7. APY account Renewal: In case of default in payment of contribution, one needs to regularise their APY account by paying the overdue amount along with the penalty amount. Once the account is regularised, the pension becomes guaranteed under the scheme.

8. Premature exit: Earlier, any premature exit from the APY scheme before the age of 60 was not allowed except in the event of the death of the subscriber or terminal disease. Subsequently, the rules were changed and now, one can exit APY voluntarily, subject to the following conditions:

a. The contributions made by the subscriber to APY, along with the net actual interest earned on the contributions will be made after deducting the account maintenance charges.

b. If there is any co-contribution made by the government, it will not be returned along with interest earned on the contributions.
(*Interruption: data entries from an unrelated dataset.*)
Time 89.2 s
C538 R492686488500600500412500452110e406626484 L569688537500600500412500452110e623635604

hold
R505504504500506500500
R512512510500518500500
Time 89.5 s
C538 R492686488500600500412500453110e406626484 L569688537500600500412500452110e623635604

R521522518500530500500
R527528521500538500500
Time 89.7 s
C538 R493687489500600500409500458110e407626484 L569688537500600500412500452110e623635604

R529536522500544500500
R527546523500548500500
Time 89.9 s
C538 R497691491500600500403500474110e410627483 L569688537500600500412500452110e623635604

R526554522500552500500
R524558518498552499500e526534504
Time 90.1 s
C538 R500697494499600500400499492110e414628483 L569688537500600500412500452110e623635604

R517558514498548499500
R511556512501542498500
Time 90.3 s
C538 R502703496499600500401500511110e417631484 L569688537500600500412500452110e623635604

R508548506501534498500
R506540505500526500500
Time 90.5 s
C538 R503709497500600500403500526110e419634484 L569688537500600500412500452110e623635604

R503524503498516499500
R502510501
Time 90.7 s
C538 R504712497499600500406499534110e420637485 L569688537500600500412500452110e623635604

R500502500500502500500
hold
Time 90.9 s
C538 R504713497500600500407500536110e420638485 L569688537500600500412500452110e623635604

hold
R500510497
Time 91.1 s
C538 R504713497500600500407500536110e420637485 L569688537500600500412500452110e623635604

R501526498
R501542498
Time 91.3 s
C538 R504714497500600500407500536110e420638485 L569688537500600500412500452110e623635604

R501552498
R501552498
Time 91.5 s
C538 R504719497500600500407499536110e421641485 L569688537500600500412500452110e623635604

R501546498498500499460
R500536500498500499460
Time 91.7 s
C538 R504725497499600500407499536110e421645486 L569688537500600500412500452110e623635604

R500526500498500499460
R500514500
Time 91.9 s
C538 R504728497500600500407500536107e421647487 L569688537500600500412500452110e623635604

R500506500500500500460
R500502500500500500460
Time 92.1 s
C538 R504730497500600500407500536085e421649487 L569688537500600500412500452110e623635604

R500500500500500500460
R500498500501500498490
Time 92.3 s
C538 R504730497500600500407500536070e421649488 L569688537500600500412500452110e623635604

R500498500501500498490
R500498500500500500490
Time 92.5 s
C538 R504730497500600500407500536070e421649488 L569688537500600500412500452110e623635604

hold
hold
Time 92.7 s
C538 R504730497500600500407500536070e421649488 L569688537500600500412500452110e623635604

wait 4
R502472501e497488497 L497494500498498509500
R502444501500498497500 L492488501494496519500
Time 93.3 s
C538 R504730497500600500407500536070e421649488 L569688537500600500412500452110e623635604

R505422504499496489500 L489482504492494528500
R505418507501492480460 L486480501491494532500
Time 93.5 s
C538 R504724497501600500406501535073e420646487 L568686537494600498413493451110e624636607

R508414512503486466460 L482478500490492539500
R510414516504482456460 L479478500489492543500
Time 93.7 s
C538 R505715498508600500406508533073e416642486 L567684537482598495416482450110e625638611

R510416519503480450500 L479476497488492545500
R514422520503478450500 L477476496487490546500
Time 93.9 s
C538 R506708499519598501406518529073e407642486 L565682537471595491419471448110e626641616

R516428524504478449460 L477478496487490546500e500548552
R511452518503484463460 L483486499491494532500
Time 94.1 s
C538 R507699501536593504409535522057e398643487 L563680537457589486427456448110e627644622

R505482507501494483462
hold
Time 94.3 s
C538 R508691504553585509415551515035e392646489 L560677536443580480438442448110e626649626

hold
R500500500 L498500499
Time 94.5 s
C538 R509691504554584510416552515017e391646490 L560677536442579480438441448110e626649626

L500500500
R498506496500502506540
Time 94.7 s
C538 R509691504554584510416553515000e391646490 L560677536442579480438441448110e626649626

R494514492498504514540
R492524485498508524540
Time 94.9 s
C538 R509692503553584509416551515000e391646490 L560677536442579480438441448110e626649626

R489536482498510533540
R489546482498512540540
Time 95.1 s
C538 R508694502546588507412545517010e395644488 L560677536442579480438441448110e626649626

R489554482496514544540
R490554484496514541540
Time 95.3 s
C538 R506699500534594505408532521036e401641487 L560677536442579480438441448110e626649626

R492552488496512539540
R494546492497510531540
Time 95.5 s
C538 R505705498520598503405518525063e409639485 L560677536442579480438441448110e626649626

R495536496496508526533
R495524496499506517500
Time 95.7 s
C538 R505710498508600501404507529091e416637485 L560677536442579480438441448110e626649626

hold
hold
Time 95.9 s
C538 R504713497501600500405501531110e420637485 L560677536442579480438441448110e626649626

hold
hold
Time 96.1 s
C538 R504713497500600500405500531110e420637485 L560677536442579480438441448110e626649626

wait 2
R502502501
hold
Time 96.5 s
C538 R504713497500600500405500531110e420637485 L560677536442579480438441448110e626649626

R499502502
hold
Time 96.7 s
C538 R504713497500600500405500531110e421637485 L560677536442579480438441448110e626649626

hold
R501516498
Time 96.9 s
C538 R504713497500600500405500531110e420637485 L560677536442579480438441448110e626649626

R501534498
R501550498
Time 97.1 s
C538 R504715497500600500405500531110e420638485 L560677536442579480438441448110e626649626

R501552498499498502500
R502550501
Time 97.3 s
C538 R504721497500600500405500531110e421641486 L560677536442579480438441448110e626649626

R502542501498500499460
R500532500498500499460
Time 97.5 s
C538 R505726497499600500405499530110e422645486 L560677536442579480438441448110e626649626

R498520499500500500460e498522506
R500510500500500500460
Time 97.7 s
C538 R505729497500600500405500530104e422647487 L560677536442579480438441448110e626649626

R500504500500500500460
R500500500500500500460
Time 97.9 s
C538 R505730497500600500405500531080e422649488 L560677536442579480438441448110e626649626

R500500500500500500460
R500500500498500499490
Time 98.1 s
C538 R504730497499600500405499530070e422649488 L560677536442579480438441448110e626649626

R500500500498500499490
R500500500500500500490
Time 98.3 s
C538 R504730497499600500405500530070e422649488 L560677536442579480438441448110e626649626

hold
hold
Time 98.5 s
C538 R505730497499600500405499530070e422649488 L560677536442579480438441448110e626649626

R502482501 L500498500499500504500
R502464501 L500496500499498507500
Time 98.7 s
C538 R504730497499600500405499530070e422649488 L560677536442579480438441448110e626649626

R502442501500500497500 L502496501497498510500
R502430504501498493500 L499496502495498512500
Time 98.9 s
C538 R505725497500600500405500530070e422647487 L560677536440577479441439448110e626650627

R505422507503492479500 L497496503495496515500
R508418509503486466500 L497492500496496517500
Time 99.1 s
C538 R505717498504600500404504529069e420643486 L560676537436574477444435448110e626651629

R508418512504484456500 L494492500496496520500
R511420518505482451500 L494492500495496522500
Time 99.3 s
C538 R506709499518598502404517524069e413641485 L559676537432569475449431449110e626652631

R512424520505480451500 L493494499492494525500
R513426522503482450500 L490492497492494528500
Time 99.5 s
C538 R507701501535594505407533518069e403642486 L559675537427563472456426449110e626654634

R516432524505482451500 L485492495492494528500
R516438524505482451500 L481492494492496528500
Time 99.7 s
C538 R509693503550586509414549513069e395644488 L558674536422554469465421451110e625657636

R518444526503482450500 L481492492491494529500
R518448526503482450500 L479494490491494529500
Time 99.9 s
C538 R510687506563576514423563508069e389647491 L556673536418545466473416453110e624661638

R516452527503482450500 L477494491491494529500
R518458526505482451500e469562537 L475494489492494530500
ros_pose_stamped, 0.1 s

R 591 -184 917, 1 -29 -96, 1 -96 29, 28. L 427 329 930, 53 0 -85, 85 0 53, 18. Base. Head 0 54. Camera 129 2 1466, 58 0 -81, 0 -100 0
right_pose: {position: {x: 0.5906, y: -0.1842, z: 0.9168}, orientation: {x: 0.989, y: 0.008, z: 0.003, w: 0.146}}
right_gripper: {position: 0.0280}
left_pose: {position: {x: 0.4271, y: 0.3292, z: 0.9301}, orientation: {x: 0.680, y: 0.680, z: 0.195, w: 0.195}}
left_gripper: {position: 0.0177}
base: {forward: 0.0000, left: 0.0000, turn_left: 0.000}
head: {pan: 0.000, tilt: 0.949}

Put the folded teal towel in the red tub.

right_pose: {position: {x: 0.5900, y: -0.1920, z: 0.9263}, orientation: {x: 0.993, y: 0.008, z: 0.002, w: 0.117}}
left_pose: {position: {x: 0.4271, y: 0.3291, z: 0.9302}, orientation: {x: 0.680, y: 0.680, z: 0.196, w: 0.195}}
9. Government’s co-contribution: According to PFRDA website, “The Central Government would also co-contribute 50 per cent of the total contribution or Rs 1,000 per annum, whichever is lower, to each eligible subscriber account, for a period of 5 years, i.e., from Financial Year 2015-16 to 2019-20, who join the APY between the period 1st June, 2015 and 31st December, 2015 and who are not members of any statutory social security scheme and who are not income taxpayers.

10. Premature death: In case of premature death of APY subscriber i.e. death before 60 years of age, the spouse of the subscriber has the option to continue contributing to APY account of the subscriber, for the remaining vesting period, till the original subscriber would have attained the age 60 years. In case of death of both subscriber and spouse, the entire pension corpus would be returned to the nominee.